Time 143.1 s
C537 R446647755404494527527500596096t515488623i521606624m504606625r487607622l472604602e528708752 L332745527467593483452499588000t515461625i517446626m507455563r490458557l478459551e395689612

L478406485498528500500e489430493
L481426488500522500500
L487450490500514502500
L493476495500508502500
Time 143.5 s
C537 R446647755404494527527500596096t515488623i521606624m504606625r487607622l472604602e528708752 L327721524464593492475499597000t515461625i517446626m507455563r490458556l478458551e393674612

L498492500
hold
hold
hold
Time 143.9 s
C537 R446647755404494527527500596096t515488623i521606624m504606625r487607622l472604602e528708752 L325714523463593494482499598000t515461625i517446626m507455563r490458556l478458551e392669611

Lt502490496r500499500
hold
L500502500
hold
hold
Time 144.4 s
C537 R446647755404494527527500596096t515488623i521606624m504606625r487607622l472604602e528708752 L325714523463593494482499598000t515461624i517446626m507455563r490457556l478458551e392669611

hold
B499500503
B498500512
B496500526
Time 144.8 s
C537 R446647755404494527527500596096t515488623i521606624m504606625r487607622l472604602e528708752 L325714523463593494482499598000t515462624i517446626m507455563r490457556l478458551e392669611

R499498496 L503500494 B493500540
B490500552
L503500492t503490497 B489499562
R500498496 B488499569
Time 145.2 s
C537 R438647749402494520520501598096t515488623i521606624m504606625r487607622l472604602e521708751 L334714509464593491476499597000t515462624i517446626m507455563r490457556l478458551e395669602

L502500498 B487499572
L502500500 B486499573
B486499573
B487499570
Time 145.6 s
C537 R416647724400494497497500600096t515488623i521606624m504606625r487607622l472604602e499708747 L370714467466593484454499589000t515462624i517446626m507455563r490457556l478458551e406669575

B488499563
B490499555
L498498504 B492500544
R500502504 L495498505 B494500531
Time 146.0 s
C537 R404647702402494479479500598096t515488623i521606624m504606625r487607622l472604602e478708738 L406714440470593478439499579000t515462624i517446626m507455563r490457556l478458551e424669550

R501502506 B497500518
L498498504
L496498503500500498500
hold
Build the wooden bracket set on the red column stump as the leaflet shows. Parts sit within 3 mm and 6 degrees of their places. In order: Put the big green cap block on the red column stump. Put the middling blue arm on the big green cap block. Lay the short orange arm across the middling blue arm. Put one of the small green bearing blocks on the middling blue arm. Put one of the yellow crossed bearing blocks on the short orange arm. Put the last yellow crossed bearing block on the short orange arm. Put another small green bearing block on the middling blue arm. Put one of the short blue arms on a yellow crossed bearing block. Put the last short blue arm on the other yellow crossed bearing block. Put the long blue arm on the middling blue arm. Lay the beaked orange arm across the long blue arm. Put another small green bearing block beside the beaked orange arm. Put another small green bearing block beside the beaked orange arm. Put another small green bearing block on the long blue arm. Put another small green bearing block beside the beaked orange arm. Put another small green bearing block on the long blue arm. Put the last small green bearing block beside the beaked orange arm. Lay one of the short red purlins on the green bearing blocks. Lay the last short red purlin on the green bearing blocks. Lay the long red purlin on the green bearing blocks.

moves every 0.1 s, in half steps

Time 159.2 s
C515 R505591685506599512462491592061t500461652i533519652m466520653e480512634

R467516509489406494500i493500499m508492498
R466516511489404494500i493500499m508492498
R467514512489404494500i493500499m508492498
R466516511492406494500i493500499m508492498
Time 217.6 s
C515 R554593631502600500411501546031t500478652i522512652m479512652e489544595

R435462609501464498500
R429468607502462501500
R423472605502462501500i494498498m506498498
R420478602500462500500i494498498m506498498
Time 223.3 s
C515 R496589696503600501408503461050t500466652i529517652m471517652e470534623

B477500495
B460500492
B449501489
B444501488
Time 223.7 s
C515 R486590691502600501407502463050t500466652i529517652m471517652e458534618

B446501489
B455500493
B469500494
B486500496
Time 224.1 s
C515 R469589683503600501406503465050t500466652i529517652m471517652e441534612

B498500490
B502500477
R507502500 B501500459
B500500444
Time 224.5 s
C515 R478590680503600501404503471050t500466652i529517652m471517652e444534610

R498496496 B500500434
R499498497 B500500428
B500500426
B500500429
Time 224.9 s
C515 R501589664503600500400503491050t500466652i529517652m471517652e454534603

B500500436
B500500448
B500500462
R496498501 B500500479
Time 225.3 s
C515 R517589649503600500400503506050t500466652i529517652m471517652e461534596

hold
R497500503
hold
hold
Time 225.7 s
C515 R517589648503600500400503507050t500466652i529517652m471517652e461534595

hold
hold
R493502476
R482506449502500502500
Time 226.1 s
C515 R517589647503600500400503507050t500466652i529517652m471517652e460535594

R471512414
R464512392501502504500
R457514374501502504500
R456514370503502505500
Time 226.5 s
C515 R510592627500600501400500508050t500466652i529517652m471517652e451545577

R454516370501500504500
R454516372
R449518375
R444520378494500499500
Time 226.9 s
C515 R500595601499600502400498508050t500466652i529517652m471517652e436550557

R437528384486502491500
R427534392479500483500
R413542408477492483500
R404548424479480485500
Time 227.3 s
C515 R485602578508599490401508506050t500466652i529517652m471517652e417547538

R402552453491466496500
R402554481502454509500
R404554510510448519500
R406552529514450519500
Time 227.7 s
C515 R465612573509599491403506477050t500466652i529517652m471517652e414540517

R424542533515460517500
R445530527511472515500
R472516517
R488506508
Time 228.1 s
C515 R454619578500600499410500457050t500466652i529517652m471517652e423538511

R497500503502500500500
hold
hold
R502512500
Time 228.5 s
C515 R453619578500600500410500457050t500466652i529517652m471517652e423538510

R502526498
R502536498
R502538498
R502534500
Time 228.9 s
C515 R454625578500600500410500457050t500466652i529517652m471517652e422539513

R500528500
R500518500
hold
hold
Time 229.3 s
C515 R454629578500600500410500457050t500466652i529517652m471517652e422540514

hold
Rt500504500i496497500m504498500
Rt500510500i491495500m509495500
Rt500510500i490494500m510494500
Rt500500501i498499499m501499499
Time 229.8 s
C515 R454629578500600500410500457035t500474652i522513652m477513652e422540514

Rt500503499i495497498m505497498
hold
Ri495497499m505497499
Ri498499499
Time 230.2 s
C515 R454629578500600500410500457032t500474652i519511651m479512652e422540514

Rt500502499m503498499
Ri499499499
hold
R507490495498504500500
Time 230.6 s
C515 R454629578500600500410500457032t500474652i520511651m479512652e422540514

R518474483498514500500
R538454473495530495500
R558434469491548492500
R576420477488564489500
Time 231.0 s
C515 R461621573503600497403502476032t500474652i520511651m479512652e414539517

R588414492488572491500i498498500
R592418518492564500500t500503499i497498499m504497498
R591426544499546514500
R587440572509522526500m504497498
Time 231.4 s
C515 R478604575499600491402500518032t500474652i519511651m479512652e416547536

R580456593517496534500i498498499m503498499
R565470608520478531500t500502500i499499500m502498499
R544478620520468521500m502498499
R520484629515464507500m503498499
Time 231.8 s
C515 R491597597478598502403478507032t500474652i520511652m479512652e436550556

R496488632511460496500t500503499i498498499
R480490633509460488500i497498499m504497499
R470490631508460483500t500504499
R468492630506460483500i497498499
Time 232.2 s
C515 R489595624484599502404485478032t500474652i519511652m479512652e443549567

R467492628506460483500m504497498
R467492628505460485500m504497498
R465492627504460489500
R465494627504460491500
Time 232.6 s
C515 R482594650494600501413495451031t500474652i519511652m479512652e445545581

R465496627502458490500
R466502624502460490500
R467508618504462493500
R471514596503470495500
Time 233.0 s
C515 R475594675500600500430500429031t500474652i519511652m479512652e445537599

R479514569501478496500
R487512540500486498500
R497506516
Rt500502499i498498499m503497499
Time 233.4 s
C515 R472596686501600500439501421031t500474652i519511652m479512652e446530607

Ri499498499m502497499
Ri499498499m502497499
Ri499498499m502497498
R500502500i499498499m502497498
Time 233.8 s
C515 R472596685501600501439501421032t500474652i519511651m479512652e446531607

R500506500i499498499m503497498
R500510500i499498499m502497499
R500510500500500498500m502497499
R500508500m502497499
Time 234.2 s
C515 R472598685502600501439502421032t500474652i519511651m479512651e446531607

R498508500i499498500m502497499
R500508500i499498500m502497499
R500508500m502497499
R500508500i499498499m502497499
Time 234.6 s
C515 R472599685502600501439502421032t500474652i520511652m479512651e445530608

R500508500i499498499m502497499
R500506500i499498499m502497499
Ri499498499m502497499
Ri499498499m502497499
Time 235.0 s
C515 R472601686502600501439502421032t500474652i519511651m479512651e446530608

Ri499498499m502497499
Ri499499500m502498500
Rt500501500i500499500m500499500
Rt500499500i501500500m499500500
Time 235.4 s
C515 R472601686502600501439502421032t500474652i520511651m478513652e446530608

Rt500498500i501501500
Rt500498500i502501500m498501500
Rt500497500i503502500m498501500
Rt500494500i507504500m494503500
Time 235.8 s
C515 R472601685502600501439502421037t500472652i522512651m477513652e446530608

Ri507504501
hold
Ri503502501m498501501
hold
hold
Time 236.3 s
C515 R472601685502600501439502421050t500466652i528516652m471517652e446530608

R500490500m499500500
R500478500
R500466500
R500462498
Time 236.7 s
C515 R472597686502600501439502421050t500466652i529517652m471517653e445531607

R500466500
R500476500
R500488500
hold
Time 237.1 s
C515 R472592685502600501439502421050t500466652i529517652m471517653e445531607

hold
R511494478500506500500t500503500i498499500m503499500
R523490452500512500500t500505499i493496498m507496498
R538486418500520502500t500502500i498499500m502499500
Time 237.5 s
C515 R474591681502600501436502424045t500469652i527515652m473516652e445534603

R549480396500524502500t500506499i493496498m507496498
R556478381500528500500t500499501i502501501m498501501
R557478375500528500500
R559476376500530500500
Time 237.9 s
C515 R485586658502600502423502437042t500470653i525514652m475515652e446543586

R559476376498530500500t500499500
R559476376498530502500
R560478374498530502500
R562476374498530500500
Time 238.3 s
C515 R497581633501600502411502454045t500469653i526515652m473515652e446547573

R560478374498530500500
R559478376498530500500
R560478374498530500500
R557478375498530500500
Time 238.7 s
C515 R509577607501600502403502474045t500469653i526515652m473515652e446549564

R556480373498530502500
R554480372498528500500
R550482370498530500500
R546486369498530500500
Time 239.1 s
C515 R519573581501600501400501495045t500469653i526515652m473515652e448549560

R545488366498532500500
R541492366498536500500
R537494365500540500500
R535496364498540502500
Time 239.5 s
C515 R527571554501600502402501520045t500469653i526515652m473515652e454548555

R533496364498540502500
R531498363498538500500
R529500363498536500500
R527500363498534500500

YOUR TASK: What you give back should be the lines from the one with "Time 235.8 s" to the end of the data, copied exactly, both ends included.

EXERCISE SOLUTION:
Time 235.8 s
C515 R472601685502600501439502421037t500472652i522512651m477513652e446530608

Ri507504501
hold
Ri503502501m498501501
hold
hold
Time 236.3 s
C515 R472601685502600501439502421050t500466652i528516652m471517652e446530608

R500490500m499500500
R500478500
R500466500
R500462498
Time 236.7 s
C515 R472597686502600501439502421050t500466652i529517652m471517653e445531607

R500466500
R500476500
R500488500
hold
Time 237.1 s
C515 R472592685502600501439502421050t500466652i529517652m471517653e445531607

hold
R511494478500506500500t500503500i498499500m503499500
R523490452500512500500t500505499i493496498m507496498
R538486418500520502500t500502500i498499500m502499500
Time 237.5 s
C515 R474591681502600501436502424045t500469652i527515652m473516652e445534603

R549480396500524502500t500506499i493496498m507496498
R556478381500528500500t500499501i502501501m498501501
R557478375500528500500
R559476376500530500500
Time 237.9 s
C515 R485586658502600502423502437042t500470653i525514652m475515652e446543586

R559476376498530500500t500499500
R559476376498530502500
R560478374498530502500
R562476374498530500500
Time 238.3 s
C515 R497581633501600502411502454045t500469653i526515652m473515652e446547573

R560478374498530500500
R559478376498530500500
R560478374498530500500
R557478375498530500500
Time 238.7 s
C515 R509577607501600502403502474045t500469653i526515652m473515652e446549564

R556480373498530502500
R554480372498528500500
R550482370498530500500
R546486369498530500500
Time 239.1 s
C515 R519573581501600501400501495045t500469653i526515652m473515652e448549560

R545488366498532500500
R541492366498536500500
R537494365500540500500
R535496364498540502500
Time 239.5 s
C515 R527571554501600502402501520045t500469653i526515652m473515652e454548555

R533496364498540502500
R531498363498538500500
R529500363498536500500
R527500363498534500500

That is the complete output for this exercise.